My depression is a result of circumstances. I can understand the man in the suit. I have a suit of my own, that I usually only get to wear when I fancy pretending I’m a real person™. Or when I have to convince some real person™ that I’m merely unfortunate. Because being different® is wrong™
I have been unemployed, or underemployed, my whole life. I have no superanuation, no chance of savings, and no obvious prospects of change anytime soon. I have honours degrees in science and law, so it’s not as though I’m not qualified or am incapable. But I’m different. Just a little, but enough.
It seems that, as a consequence, I’m not anyone’s preferred candidate. I interview well, so I’m told. Just before I’m also told someone else had better experience, or a better fit of qualifications. Or whatever.
After a few years of this, you begin to wonder what the point it. A job application as a professional requires hours of work, researching the employer, crafting your response to the ‘person specification’ … I know shit that marvels most of my employed friends.
My depression comes in cycles, and it’s driven by hopelessness and helplessness. Government benefits do not provide for a lifestyle on their own. The DSP is “intended to be a living income” – at $500 per fortnight. With unrealistic caps on rent relief and so on, even getting to live near potential employment is a problem.
Until an employer takes the risk of employing me in a job more complex than reshelving books, it’s hard for me to see what the point of all the effort that’s required to put in a credible application. Particularly when, as the years go by, my lack of “relevant” experience mounts higher.

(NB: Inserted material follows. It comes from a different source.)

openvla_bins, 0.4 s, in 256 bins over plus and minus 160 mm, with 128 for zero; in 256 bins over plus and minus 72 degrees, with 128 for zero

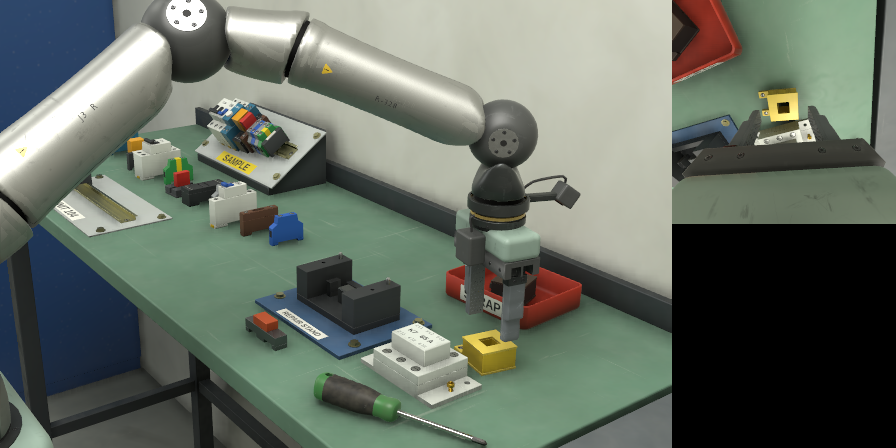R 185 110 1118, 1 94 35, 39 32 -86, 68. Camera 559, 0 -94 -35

I have done volunteer work. Quite a lot of it. Some has kept me sane, and off the bridge. But it seems no one will pay for what they can get for free – or it’s seen as “not relevant”. Networking is fine, if you have the resources to keep it up. A few lunches quickly destroy cash reserves.

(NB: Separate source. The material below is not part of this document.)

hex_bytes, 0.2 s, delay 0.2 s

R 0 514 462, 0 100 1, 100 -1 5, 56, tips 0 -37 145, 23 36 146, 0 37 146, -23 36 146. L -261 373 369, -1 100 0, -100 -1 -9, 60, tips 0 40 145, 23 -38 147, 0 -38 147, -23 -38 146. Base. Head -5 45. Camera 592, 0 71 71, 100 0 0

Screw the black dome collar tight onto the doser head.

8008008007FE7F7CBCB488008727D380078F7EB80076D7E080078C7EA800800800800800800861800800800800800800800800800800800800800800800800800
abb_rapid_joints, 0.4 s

Hearing wealthy people like the Prime Minister telling everyone that we live in booming economic times, and that it’s an employee’s market so we’d better remove their rights or they’ll get too powerful, makes me wonder where I missed the boat to fairyland.
You have to be employed to be an employee. For those of us on the regular no-job-today roundabout, it’s worse than The Depression – if only because there is so much prosperity all around us that we’re not allowed in on.
And it has nothing to do with receiving the pittance called ‘benefits’. Government ‘handouts’ don’t prevent me from participating in the workforce. Employers (and public policies) do. And as long as they do, I’ll continue to cycle in and out of boredom, and it’s bedfellow – depression.